Nvidia Pascal Announcement

Berek · Apr 6, 2016

Did anyone catch which DisplayPort version they are using? I assume at least 1.3, but 1.4 just came out and could be integrated as well, though it's perhaps a bit early yet for 1.4.

Razor1 · Apr 6, 2016

Nah they didn't mention any of that.

Ext3h · Apr 6, 2016

I don't think the GP100, respectively the boards, even HAVE a DisplayPort, or any display adapter at all.

CarstenS · Apr 6, 2016

Benetanegia said:
OK. So to narrow it down, because I'm still confused about your position. You don't think locality has a great effect (from your last post, this does not seem likely). Or you don't think DP would significantly (to the point of increasing power by 10% that is) decrease locality. I'd bet it's the latter for obvious reasons. But I can't see how it wouldn't. There's half as many operands to choose from. And I don't agree that ALUs are going to be sitting around doing nothing when a higher level memory access is in effect, surely they'll find another thread/warp with a higher level of residency to work on...

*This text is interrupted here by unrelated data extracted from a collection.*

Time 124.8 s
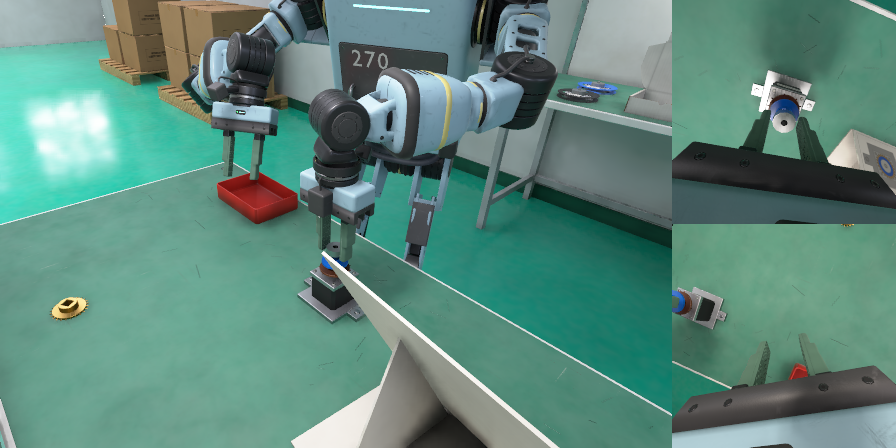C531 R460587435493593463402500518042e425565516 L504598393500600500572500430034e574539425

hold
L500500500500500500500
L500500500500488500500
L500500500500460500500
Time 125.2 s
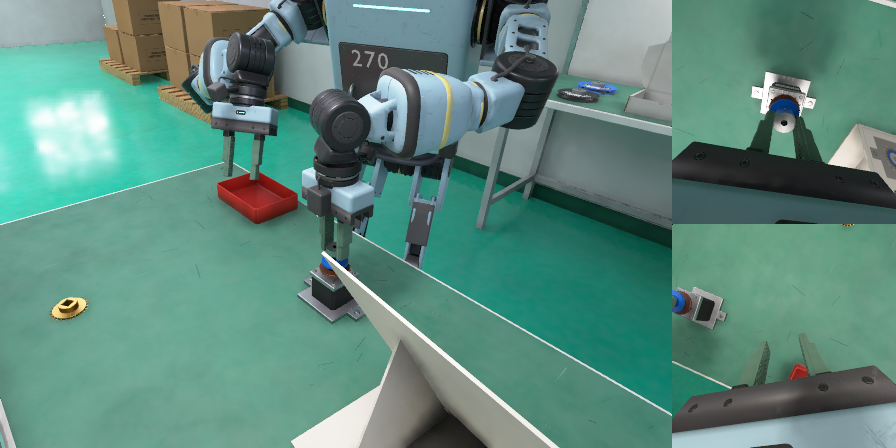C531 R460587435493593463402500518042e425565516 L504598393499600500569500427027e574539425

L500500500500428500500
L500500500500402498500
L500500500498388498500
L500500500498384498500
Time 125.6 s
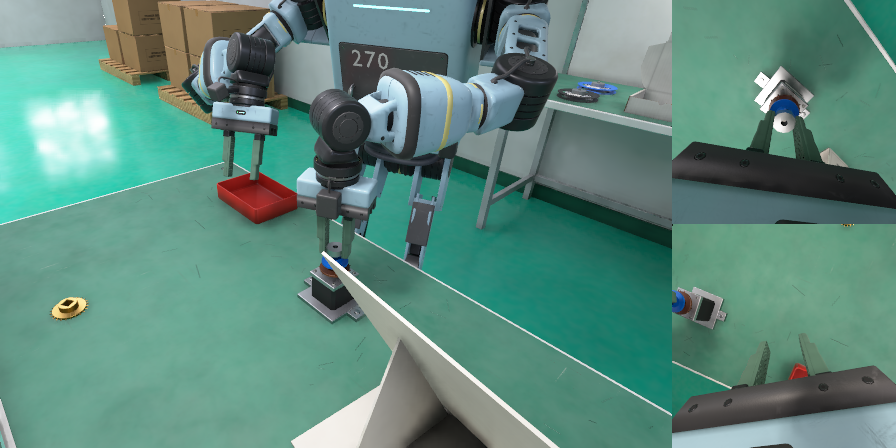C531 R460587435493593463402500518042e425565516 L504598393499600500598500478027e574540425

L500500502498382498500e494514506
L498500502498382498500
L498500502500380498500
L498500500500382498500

I'm having trouble following your train of thoughts as well.

To make things clear:
- I’m talking about the reason why Geforce GTX Titan is not allowed to boost in DP-mode and has a lower baseclock there as well
- I’m arguing, that this is merely a precautionary measure than actually a problem with power consumption in DP mode
- I reason that this is because the chip has to feed only 1/3rd the number of ALUs compared to SP-Mode on twice as much/wide/many data paths

Ext3h · Apr 6, 2016

CarstenS said:
- I’m talking about the reason why Geforce GTX Titan is not allowed to boost in DP-mode and has a lower baseclock there as well

Might as well be just the delicate timing when feeding the DP ALUs in serial, which, as long as the hardware doesn't have 64bit wide data paths, does require twice as long as regular.
Or just a path of critical length in the DP ALUs which don't respond well to even slightly exceeding boost speeds. If SP mode was actually just a frequency devider on each DP, that would explain that.

dnavas · Apr 6, 2016

Xmas said:
The simplest way to think about FP16 instructions is that they really are instructions using 32-bit wide registers, just like any FP32 and INT32 operations.

Yeah, the reason I asked is that it seemed ... interesting that the number of fp32 units per SM went down, while the number of (functionally) fp16 units per SM remained the same -- the picture would be essentially the same had the SM shown twice the number of fp16 units and called out issue rates as once, half, and quarter, except that that may not be true if what we have are VLIW2 or some other register-layout-driven sharing arrangement. Is the issue width the same for fp16 and fp32? Does one issue a full-width warp VLIW2, a double-sized warp with a single op across both "halves" of each fp32 register, or two full-width warps each using half sized registers?

And on a different tack, what does it mean that we have a dedicated fp64 unit, but no dedicated fp16 units? Should I look at the delayed Volta and come to the conclusion that Pascal is a dry-run on unified alu architecture, but aimed at the easier fp16/fp32 "split"? [What else is Volta going to bring if not that?]

Berek · Apr 6, 2016

Ext3h said:
I don't think the GP100, respectively the boards, even HAVE a DisplayPort, or any display adapter at all.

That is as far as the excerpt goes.